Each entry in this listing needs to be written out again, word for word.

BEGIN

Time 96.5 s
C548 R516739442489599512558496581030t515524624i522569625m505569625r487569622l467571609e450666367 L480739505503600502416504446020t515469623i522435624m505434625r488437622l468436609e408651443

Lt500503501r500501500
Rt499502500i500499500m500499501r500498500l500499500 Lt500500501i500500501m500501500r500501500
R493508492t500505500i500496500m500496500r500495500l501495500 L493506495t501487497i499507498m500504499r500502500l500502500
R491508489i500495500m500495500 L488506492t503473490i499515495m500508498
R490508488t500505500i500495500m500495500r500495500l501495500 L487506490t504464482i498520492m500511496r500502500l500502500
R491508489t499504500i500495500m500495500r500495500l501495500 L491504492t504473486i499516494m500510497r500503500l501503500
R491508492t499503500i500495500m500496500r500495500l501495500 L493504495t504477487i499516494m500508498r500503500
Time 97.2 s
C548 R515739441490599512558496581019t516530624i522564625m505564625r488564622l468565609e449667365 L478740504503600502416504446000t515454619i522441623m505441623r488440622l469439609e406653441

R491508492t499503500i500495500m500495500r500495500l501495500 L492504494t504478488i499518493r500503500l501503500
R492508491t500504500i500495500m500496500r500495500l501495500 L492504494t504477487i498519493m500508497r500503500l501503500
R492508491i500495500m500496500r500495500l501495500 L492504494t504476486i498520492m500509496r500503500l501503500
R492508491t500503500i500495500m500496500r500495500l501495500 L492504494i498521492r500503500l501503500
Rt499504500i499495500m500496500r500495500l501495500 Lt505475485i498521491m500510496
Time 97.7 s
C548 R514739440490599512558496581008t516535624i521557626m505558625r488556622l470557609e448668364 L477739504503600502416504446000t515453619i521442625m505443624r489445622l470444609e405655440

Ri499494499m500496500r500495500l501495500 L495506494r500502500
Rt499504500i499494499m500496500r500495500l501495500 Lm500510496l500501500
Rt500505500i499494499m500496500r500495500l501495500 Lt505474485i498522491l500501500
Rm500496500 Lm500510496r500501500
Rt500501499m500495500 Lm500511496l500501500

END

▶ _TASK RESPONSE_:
Time 96.5 s
C548 R516739442489599512558496581030t515524624i522569625m505569625r487569622l467571609e450666367 L480739505503600502416504446020t515469623i522435624m505434625r488437622l468436609e408651443

Lt500503501r500501500
Rt499502500i500499500m500499501r500498500l500499500 Lt500500501i500500501m500501500r500501500
R493508492t500505500i500496500m500496500r500495500l501495500 L493506495t501487497i499507498m500504499r500502500l500502500
R491508489i500495500m500495500 L488506492t503473490i499515495m500508498
R490508488t500505500i500495500m500495500r500495500l501495500 L487506490t504464482i498520492m500511496r500502500l500502500
R491508489t499504500i500495500m500495500r500495500l501495500 L491504492t504473486i499516494m500510497r500503500l501503500
R491508492t499503500i500495500m500496500r500495500l501495500 L493504495t504477487i499516494m500508498r500503500
Time 97.2 s
C548 R515739441490599512558496581019t516530624i522564625m505564625r488564622l468565609e449667365 L478740504503600502416504446000t515454619i522441623m505441623r488440622l469439609e406653441

R491508492t499503500i500495500m500495500r500495500l501495500 L492504494t504478488i499518493r500503500l501503500
R492508491t500504500i500495500m500496500r500495500l501495500 L492504494t504477487i498519493m500508497r500503500l501503500
R492508491i500495500m500496500r500495500l501495500 L492504494t504476486i498520492m500509496r500503500l501503500
R492508491t500503500i500495500m500496500r500495500l501495500 L492504494i498521492r500503500l501503500
Rt499504500i499495500m500496500r500495500l501495500 Lt505475485i498521491m500510496
Time 97.7 s
C548 R514739440490599512558496581008t516535624i521557626m505558625r488556622l470557609e448668364 L477739504503600502416504446000t515453619i521442625m505443624r489445622l470444609e405655440

Ri499494499m500496500r500495500l501495500 L495506494r500502500
Rt499504500i499494499m500496500r500495500l501495500 Lm500510496l500501500
Rt500505500i499494499m500496500r500495500l501495500 Lt505474485i498522491l500501500
Rm500496500 Lm500510496r500501500
Rt500501499m500495500 Lm500511496l500501500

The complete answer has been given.